Uma iniciativa admirável nesse sentido são as agências de Fact Checking. Órgãos que se esforçando
para avaliar notificas com uma metodologia, sem se comprometer com uma posição, mas rejeitando com
base em critérios sérios mesmo as fake news dos veículos e partidários que lhes são simpáticos. Mas no
geral são ainda iniciativas tímidas e que não foram popularizadas o suficiente.

Poderia ser papel da mídia tradicional se tornar a referência em metodologia. Seria um bom papel de
consolação a ser valorizado nelas, agora que ela caminha moribunda com a morte da mídia impressa.

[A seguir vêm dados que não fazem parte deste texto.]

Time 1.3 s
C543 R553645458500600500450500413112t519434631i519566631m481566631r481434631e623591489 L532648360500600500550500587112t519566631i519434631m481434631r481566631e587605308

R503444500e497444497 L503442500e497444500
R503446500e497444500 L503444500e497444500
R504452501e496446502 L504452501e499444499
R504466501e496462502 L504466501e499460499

Erguer cada jornal impresso tradicional como uma agência de fact cheking seria animador. O caso é que
parece que muito pouco é feito nesse sentido pela mídia tradicional. Não que nunca tenham apresentado
o tema, mas no cenário atual ele já deveria ser central e pelo menos ocupar o caderno inicial de suas
publicações.

Porém, antes de confiar apenas no serviço privado, não seria exagero, em vista dos danos que as falhas
da informação podem causar mesmo aos regimes democráticos, às escolhas de líderes e partidos, que
no melhor interesse da democracia uma sociedade moderna devesse considerar incentivos
governamentais para instituir e ampliar iniciativas de fact checking. Seria antes uma medida de proteção à
essas democracias e que seria condição de possibilidade para seu fortalecimento. Não é saudável nem
democrático que tudo na nossa política hoje se transforme em disputas de narrativas, em que um lado
apenas se apega a um discurso e outro a um discurso contrário, ambos decididos de que possuem a
informação verdadeira. A disputa política deve ser sobre ideias, nunca sobre fatos.